Closed Lualululu closed 3 months ago
Hi,
We recommend using scDRS with genesets containing >=10 genes. Applying scDRS to smaller genesets is probably fine. But the results need to be interpreted with caution.
There is a way to work around this check.
./bin/scdrs
in your local scDRS folder if len(gene_list) < 10:
print(
"trait=%s: skipped due to small size (n_gene=%d, sys_time=%0.1fs)"

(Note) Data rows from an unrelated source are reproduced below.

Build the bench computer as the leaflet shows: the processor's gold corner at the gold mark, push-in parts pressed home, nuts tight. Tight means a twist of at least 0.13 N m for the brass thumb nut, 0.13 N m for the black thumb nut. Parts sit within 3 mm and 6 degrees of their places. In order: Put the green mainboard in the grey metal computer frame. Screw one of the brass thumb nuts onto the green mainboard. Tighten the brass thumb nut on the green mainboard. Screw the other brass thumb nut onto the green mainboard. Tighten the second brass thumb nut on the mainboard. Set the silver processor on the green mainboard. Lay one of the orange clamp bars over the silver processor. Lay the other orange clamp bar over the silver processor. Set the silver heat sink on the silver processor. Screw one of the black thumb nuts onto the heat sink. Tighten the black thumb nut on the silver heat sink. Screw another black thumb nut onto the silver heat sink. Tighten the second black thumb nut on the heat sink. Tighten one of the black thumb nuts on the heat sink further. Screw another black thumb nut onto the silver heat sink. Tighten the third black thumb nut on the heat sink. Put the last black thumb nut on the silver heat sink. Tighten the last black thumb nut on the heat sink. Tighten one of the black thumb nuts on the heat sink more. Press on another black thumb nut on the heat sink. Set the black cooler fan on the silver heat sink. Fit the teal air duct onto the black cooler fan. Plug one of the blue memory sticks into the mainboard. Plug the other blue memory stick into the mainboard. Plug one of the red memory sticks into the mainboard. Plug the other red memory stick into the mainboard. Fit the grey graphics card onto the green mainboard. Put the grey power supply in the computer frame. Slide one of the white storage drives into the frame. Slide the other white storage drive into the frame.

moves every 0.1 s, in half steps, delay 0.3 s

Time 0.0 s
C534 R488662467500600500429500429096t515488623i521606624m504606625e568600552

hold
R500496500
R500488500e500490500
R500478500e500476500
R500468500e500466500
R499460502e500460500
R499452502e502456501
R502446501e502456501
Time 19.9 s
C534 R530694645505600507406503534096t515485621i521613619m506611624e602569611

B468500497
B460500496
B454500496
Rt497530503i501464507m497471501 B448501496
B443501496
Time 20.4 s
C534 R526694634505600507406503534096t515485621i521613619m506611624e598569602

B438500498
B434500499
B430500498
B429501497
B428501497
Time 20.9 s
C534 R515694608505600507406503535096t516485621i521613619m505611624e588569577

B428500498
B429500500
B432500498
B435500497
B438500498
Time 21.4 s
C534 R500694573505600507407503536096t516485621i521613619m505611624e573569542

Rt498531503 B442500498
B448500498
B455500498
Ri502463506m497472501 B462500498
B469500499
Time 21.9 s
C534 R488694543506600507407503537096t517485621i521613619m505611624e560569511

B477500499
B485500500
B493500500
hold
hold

% (trait, len(gene_list), time.time() - sys_start_time)
)
continue
Then scDRS will skip this geneset size check.
Hello,
I'm encountering an issue with using a custom .gs file for disease-related SNP analysis. My workflow involves generating a .gs file from disease-related SNP sites, and this particular file includes only 6 genes. However, when I attempt to compute scores using this file, I receive a message indicating that the gene set is too small.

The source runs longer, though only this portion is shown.